We’d like to take the opportunity to introduce you to the winner of 2nd prize of our “Blue Clay Country Spa” competition - PUG from the United Kingdom!

2nd prize winners from United Kingdom

PUG is an architecture and design group of five, founded in 2014 with offices in London and on the south coast. After graduating from The Royal College of Art and The Bartlett, each member of PUG has worked on numerous projects ranging in size, scale, budget and typology over many years while working for some of London’s most renowned and up-and-coming companies.

PUG operates on the fringes of architectural culture, intersecting with other disciplines. It explores alternative forms of practice and aims to investigate and expand the scope of architectural responsibility.

PUG is influenced by modern day culture of all types and seeks to create projects that are unexpected, thought provoking and accessible to all.

PUG experiments with what is extremely familiar to fashion, the perfectly peculiar. 

Can you give us brief information about the projects that you/your company have been involved in. For instance, what scale have you focused on/preferred, can you name any significant projects where company/ individuals have been involved?

PUG’s output is diverse. A continuous thread through all of our projects is the use of narrative as a tool to engage with the site, the brief, the client and the context. We believe that stories are the key to connections, emotional and physical, between people, buildings and landscape and we use these connections to create the backdrop to everyday life. Our recent projects include recreating folklore in sculpture and work for the National Trust on the Shropshire hilltops, the sensitive re-use of a historic boathouse on the Poole coast, a basement studio conversion for a private client in East London and the proposal of Pugin Trains, a temporary Houses of Parliament aboard a train, recently exhibited in the Saatchi Gallery.

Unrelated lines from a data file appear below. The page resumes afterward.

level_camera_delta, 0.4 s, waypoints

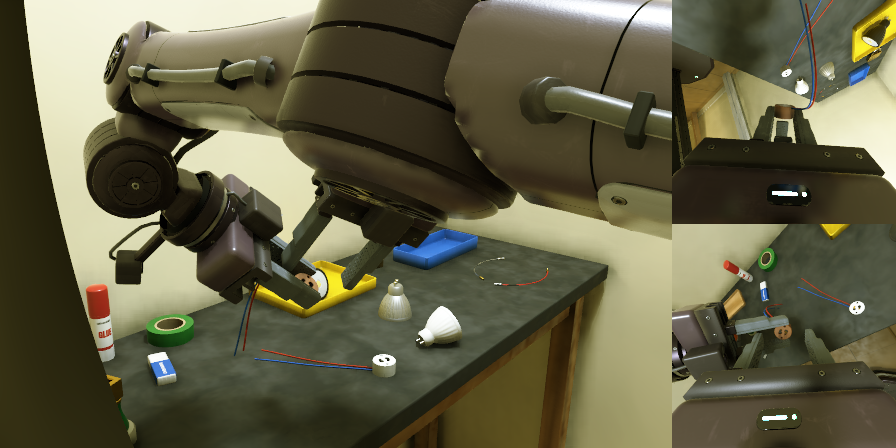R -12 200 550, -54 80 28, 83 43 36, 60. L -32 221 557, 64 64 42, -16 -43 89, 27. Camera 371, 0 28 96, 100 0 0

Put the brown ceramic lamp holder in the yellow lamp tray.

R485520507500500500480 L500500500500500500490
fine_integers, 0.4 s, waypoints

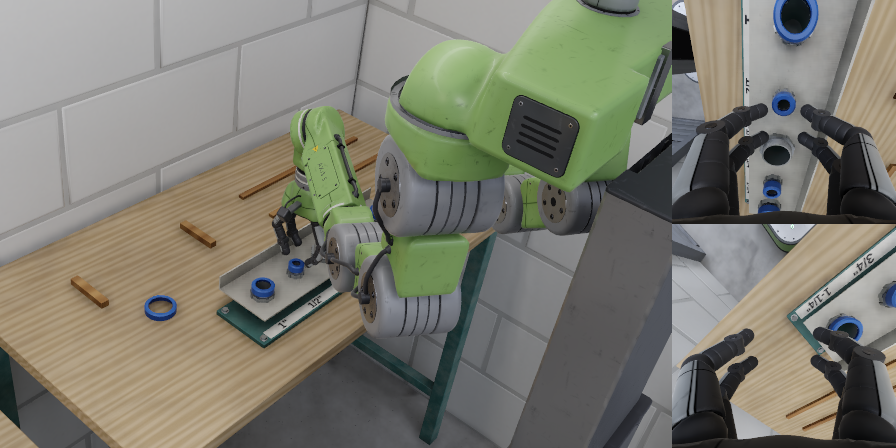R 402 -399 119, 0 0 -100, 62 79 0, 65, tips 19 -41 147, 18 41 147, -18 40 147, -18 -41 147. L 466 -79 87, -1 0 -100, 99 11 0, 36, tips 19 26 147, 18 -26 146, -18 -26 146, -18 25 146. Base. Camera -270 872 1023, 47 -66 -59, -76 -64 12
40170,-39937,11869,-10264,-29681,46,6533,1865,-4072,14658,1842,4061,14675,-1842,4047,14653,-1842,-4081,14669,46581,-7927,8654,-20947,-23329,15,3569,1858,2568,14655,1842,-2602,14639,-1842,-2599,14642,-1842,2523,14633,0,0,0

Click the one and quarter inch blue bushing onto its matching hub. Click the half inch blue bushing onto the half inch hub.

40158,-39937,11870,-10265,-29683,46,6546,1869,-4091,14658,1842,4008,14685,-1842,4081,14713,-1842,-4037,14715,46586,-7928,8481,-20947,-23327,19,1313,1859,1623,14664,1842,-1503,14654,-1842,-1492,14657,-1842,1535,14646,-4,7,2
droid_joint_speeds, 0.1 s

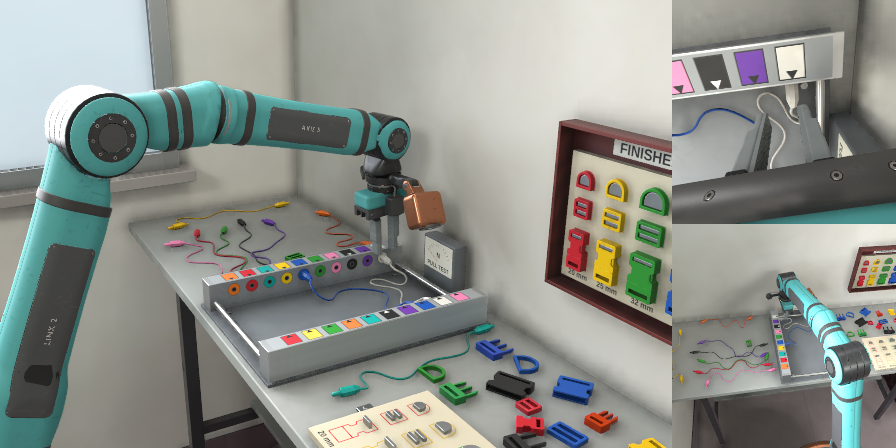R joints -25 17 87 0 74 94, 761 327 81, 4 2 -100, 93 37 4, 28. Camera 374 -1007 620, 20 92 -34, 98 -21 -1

What does architecture mean to you and what is the role of an architect in your society?

PUG aims to create architecture that challenges convention, operating through a variety of media and disciplines to expand the scope of architectural practice in its traditional sense. Architecture is about people and PUG produces architecture that, like a theatre set, tells stories about a place and is completed by the interpretation and interaction of the user. Architecture must not dictate a specific way of life but instead act as a backdrop that influences everyday life, adding joy, celebrating rituals, places and events.

We believe works of art and architecture hold the key to talking about bigger issues. These can communicate and educate; thinking about the future through architecture as drivers for change.

Why do you participate in architecture vision competitions?

Competitions are integral to PUG’s work; our first commission came from an open competition. They allow us to take risks and to break with convention they test the grounds for new ideas and techniques. Unsuccessful entries aren’t seen as abortive work, rather as opportunities to develop a portfolio and an architectural language, and to display our capability on larger projects. HeARTland, a recently shortlisted project for the National Trust, for example, offered us a framework in which to test ideas about public art, place and landscape, some of which have been developed further in A House for Janis.

What advice would you give to individuals who struggle to decide whether it would be beneficial for them to participate in architecture vision competitions?

PUG’s most interesting and challenging projects have come about from competitions. We actively seek out competitions and continually allocate a portion of our resource towards them. We have observed, however, that PQQ processes in many competitions are actively discouraging small practices from entering due to inordinate financial and experience requirements. Open and anonymous competitions, on the other hand, offer a large amount of uncertainty and require a large amount of time and resources. For these reasons we say find the right competition for you. This could be a traditional architectural project, it could be a public art commission, or it could simply be a pull out for a magazine.